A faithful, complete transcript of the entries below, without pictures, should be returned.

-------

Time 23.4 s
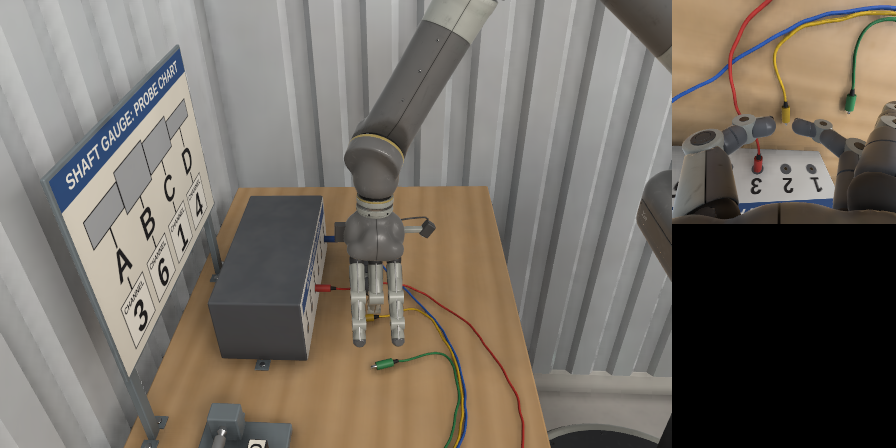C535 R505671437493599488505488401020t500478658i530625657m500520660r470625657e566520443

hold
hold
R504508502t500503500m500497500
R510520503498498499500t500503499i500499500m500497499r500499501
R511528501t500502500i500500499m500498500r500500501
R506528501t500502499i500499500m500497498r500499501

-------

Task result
Time 23.4 s
C535 R505671437493599488505488401020t500478658i530625657m500520660r470625657e566520443

hold
hold
R504508502t500503500m500497500
R510520503498498499500t500503499i500499500m500497499r500499501
R511528501t500502500i500500499m500498500r500500501
R506528501t500502499i500499500m500497498r500499501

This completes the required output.